A new report from the United Nations Environment Programme (UNEP) warns that if human activities affecting the environment continue at their current pace, infectious diseases could cause 12 times more deaths by 2050 compared to 2020.
The report highlights that land-use changes, deforestation, and certain agricultural practices disrupt ecosystems and increase human-wildlife interactions, creating conditions for zoonotic diseases—diseases caused by pathogens transferring from non-human hosts to humans.
It underscores the critical role of ecological factors in the emergence of zoonotic diseases and their impact on planetary health.
“Navigating New Horizons,” a global foresight report on planetary health and human well-being, emphasizes that these environmental activities are significantly increasing the risk of zoonotic disease emergence and spread.
“Recent studies indicate that if the increase in spill over events continues, estimated at between 5 and 8 per cent annually, the most common types of such pathogens are likely to result in 12 times the number of deaths in 2050 compared with 2020,” the report notes.
Further, it reveals that the melting of ancient microbes – such as bacteria and viruses – hidden in a permanently frozen layer on or under Earth’s surface unleashed is likely to be a catastrophic global health emergency.

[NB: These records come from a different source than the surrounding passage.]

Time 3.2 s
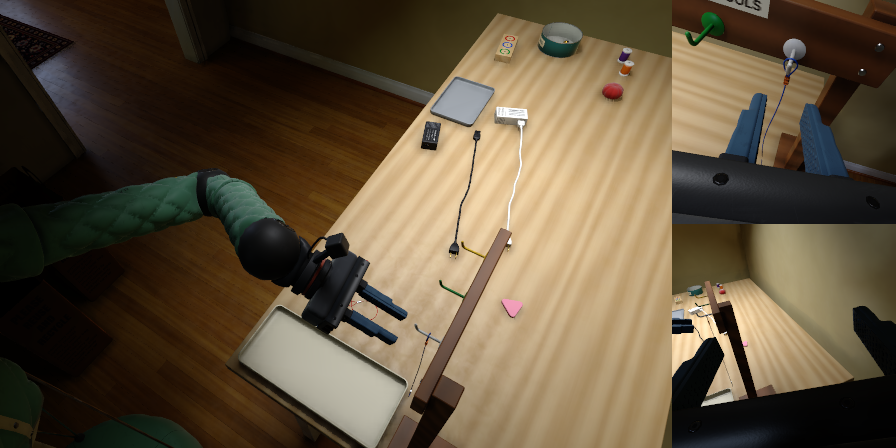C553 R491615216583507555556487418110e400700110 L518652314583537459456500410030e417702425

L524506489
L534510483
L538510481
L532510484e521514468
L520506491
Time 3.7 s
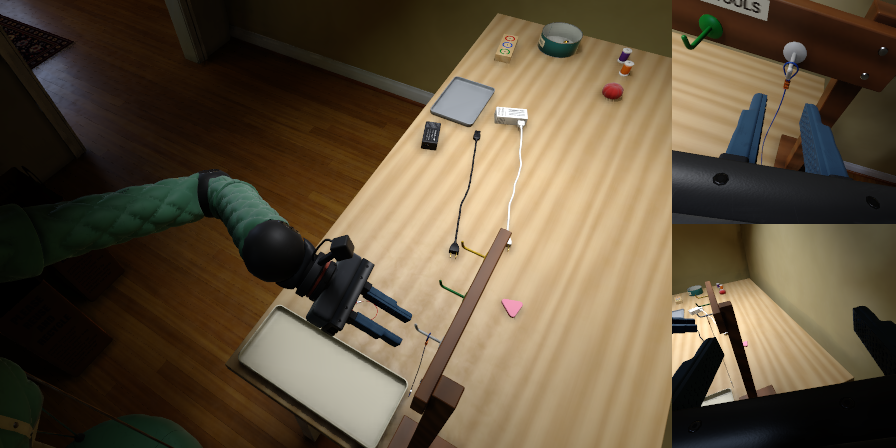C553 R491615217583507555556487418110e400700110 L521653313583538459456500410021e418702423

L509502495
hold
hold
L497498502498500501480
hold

“In recent decades, the Arctic – a polar region located at the northernmost part of Earth – has been warming much faster—four times in fact—than in the rest of the globe,” the report says, noting that the unprecedented warming has led to the thawing (the process of ice, snow, or another frozen substance becoming liquid or soft as a result of warming up) of vast areas, which scientists forewarn hold hidden dangers including massive quantities of methane, a potent greenhouse gas.

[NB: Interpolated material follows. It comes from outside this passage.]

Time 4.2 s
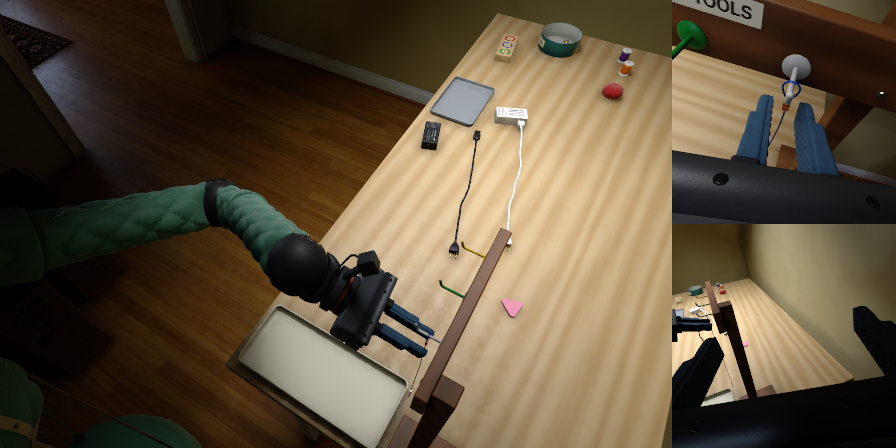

The UNEP report also highlights that the degradation of permafrost—a layer of permanently frozen soil or sediment—could lead to the release of toxic and radioactive materials into the environment, posing risks to both ecosystems and human health.
Recent outbreaks of diseases such as SARS, influenza A/H1N1, H5N1, MERS, Nipah virus, Ebola, and COVID-19 demonstrate the significant human and economic losses that can result from previously unknown or neglected pathogens causing epidemics.
Additionally, the report warns that if global temperatures rise between 2.1°C and 3.9°C by 2100, nearly a quarter of adults aged 69 and older will face dangerous heat extremes by 2050. This could put up to an additional 246 million older individuals—mainly in Africa and Asia—at risk, with severe implications for their physical and mental health.
The UNEP report also raises alarm over the potential for previously unknown or neglected pathogens to cause epidemics, highlighting an estimated 1.7 million undiscovered viruses within the global virome.
This virome includes all viruses found on or within humans, such as those causing acute, persistent, or latent infections, and endogenous retroviruses integrated into the human genome. This vast reservoir of undiscovered viruses, combined with the environmental changes discussed, intensifies concerns about future health risks.
The report identifies eight critical global shifts exacerbating the triple planetary crisis of climate change, biodiversity loss, and pollution. These shifts include the degradation of the natural world, rapid technological advancements like AI, competition for natural resources, increasing inequalities, and declining trust in institutions.
These interconnected crises are creating a “polycrisis,” where global challenges are amplifying and accelerating each other, with significant impacts on both human and planetary health.
In response to these findings, UNEP Executive Director Inger Andersen has urged governments worldwide to take immediate action.
“As the impacts of multiple crises intensify, now is the time to get ahead of the curve and protect ourselves from emerging challenges,” she said, pointing out that the rapid rate of change, uncertainty and technological developments being witnessed, against a backdrop of geopolitical turbulence, means any country can be thrown off course more easily and more often.
“By monitoring signals of change and using the foresight approach outlined in this report – including looking outside the traditional environmental space – the world can avoid repeating mistakes of the past and focus on solutions that can withstand future disruption,” she said.
Eighteen accompanying signals of change – identified by hundreds of global experts through regional and stakeholder consultations that included youth – offer a deeper glimpse into potential disruptions, both positive and negative, that the world must prepare for.
“Health care systems, air quality, water quality, and water-related diseases, infrastructure and service disruptions, labour productivity and wellbeing will also be highly affected,” the report highlights. These climate impacts will also have disproportionate effects on women.
The World Health Organization (WHO) has recently reported 891 human cases of avian influenza (H5N1) from 24 countries resulting from contact with live or dead birds or contaminated environments.
“These diseases may pose significant systematic global public health risks due to their potential to spread rapidly and unpredictably,” the reports points out.